She was a Witch. Witches tended to prefer youth. Immeasurable, unassailable, and perpetual youth. For Liz, her outward appearance of youth was roughly situated in her late 20’s. When she had been a child in the Welsh countryside in the mid-13th century, well after the fall of Normandy, and before the death of Llywelyn ap Gruffudd, the last true free Leader of Wales… being in your late 20’s or early 30’s had been considered middle-aged.
In those days, Death came early. Death came often. For women it was always present. One out of every eight women died in childbirth, or due to complications shortly afterward, and out of every five children, one died as an infant and another would die before reaching adulthood. The lesson learned by every human in those days was that mortality was always near. One bad growing season… one bad war campaign… one unfortunate series of escalating events of situations outside a village’s control, and mortality was not just close, it would hang behind every person like a black shroud they carried until pestilence, exposure, starvation, or a sharp edge of another man’s weapon sent them onward to heaven or hell. Youth was fleeting, if not absent for most. Most girls were married young, and having their first child in their mid-to-late teens.
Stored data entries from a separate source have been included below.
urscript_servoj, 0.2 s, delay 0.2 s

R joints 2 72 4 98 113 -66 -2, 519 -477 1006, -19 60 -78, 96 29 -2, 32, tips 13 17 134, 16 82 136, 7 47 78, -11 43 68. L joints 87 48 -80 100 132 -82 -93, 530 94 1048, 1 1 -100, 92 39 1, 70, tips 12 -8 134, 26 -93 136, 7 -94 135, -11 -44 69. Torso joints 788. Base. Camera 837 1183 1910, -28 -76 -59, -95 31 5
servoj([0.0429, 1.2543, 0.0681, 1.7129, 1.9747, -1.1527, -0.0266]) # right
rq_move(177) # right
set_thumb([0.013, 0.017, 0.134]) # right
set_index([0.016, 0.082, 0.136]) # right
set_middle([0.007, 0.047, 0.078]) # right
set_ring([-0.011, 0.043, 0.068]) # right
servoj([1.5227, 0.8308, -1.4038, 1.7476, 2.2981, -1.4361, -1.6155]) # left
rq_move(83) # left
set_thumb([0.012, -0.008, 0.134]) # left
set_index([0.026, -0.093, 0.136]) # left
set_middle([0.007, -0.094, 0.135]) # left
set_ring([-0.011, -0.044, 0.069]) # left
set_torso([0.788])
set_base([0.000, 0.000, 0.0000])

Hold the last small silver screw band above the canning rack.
Most people had very little choice in their life or how they would live their life, and for women that fact was doubled over because the Reaper did not spare the birthing chamber. And every birth was a gamble in both their own life and that of their child.
Watching her cousin Eleanor de Montfort, Princess of Wales and Lady of Snowdon, die in childbirth was the first call that things needed to be different for herself. Watching her entire family’s legacy be burned, buried, and melted down by the English was another. Llywelyn ap Gruffudd had been a strong man with a strong hand, but the sword he held was small, and he was foolhardy. The Welsh communities spent just as much time fighting each other as they did fighting the English, and Llywelyn ap Gruffudd’s final year was nothing but the culmination of idiocy from the entire region that would lament their loss of culture and identity for centuries to come. His death, itself a comical tragedy of errors, was the final cut that rendered her heart free from the constraint of family, hearth, and home.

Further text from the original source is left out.